_____                   _                  _____            _____       _ 
  |     |___ _____ ___ _ _| |_ ___ ___ ___   |  _  |___ ___   | __  |___ _| |
  |   --| . |     | . | | |  _| -_|  _|_ -|  |     |  _| -_|  | __ -| .'| . |
  |_____|___|_|_|_|  _|___|_| |___|_| |___|  |__|__|_| |___|  |_____|__,|___|
  a newsletter by |_| j. b. crawford               home archive subscribe rss

>>> 2023-03-24 docker (PDF)

Lately I tend to stick to topics that are historic by at least twenty years, and that does have a lot of advantages. But I am supposedly a DevOps professional, and so I will occasionally indulge in giving DevOps advice... or at least opinions, which are sort of like advice but with less of a warranty.

There's been a lot of discussion lately about Docker, mostly about their boneheaded reversal following their boneheaded apology for their boneheaded decision to eliminate free teams. I don't really care much about this event in terms of how it impacts my professional work. I long ago wrote off Docker, Inc. as a positive part of the DevOps ecosystem. But what's very interesting to me is how we got here: The story of Docker, Docker Inc., Docker Hub, and their relation to the broader world of containerization is endlessly fascinating to me.

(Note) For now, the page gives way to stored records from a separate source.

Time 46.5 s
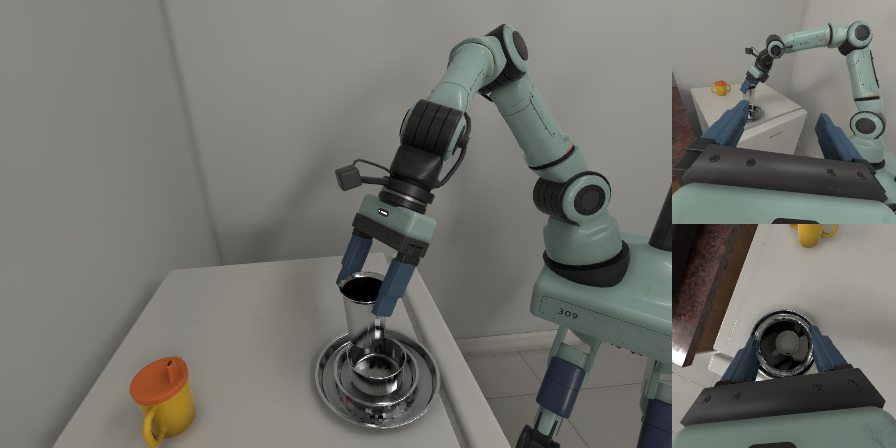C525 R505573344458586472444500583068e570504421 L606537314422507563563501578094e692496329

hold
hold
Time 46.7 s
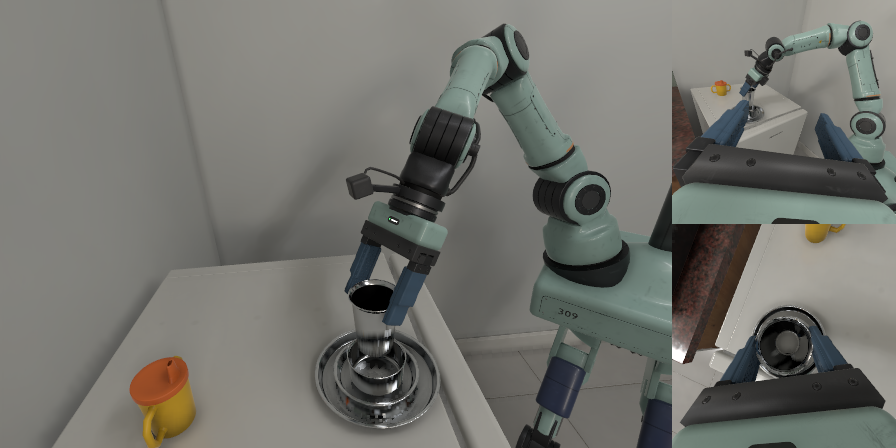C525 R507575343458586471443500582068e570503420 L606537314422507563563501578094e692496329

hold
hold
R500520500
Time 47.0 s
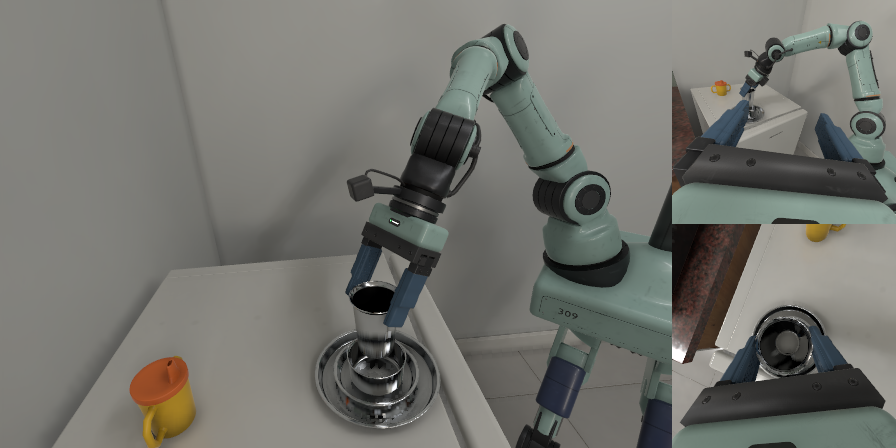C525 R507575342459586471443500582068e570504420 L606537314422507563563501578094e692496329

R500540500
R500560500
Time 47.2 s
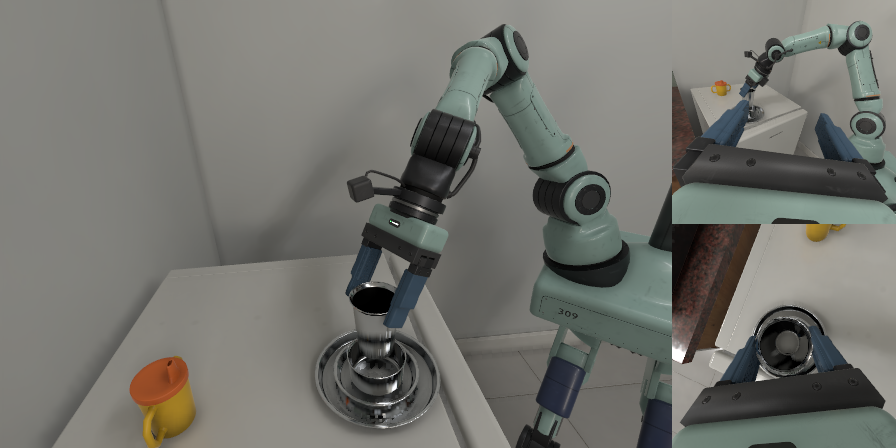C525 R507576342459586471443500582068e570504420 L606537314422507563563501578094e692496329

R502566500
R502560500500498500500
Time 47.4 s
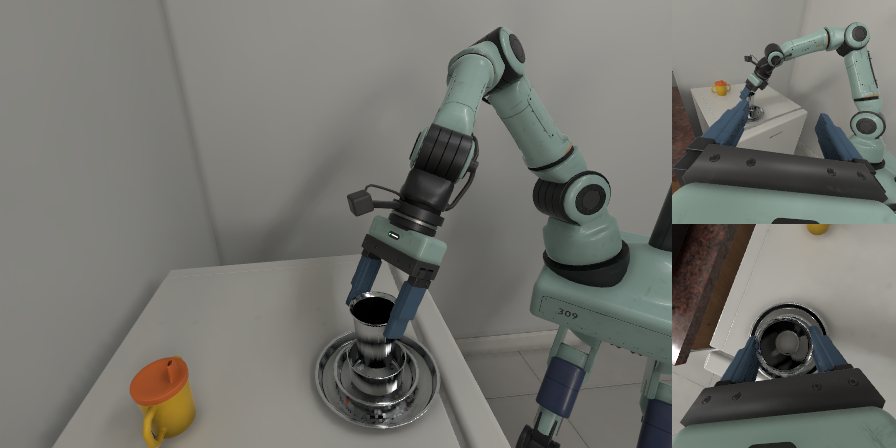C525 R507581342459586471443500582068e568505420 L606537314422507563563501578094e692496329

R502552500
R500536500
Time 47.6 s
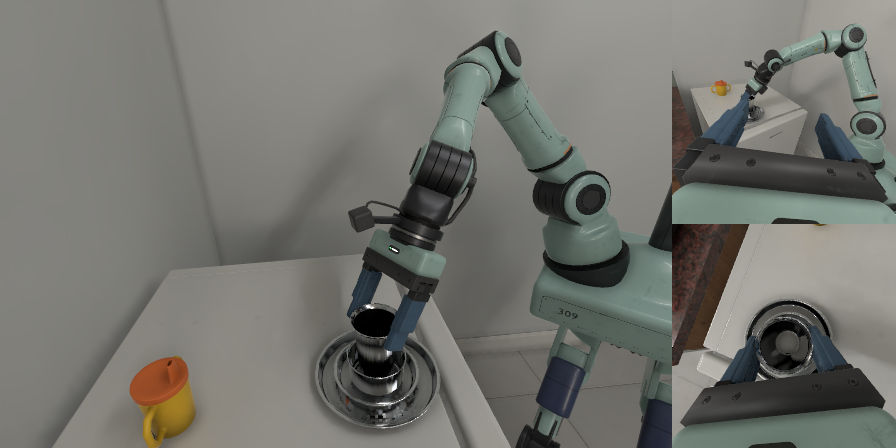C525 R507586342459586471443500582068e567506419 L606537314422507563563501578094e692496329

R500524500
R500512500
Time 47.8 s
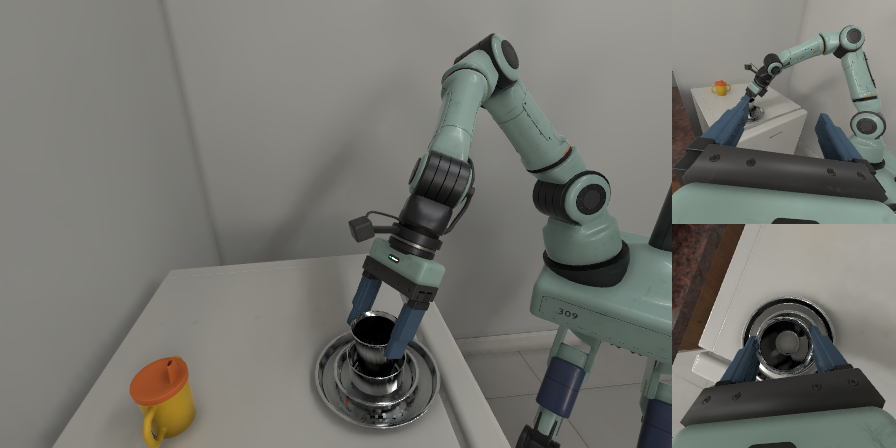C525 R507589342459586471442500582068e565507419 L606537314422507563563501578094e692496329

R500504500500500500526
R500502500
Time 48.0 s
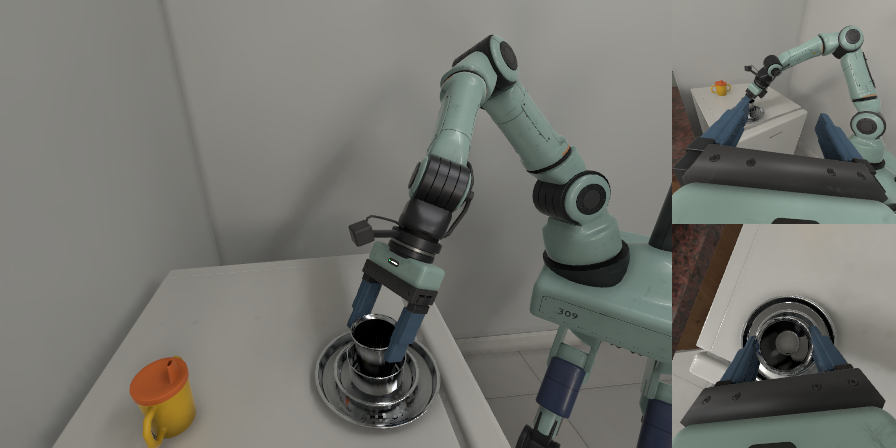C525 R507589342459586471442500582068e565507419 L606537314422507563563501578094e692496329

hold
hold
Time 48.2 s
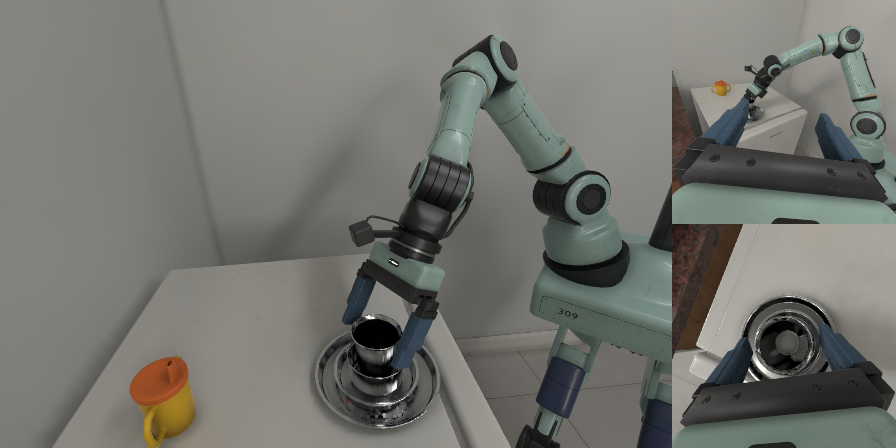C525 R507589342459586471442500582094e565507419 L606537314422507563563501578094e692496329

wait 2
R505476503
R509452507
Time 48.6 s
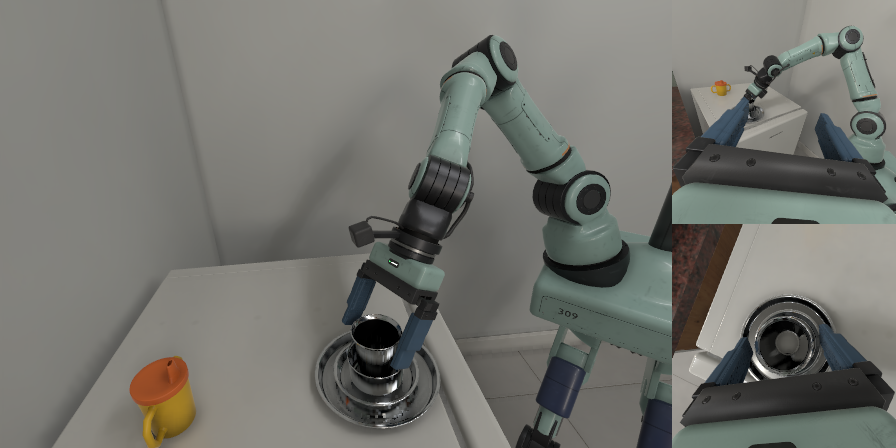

How is it that Docker Inc., creator of one of the most important and ubiquitous tools in the modern software industry, has become such a backwater of rent-seeking and foot-shooting? Silicon Valley continually produces some astounding failures, but Docker stands out to me. Docker as a software product is an incredible success; Docker as a company is a joke; and the work of computing professionals is complicated by the oddly distant and yet oddly close connection between the two.

Docker, from a technical perspective, is more evolutionary than revolutionary. It mostly glued together existing Linux kernel features, following a road that had at least been graded, if not paved and striped, by projects like LXC. Docker as a concept, though, had a revolutionary impact on the DevOps field. Docker quickly became one of the most common ways of distributing server-side software, and whole development workflows rearranged themselves around it. Orchestration tools like the ones we use today are hard to picture without Docker, and for many professionals Docker is on par with their text editor as a primary tool of the trade.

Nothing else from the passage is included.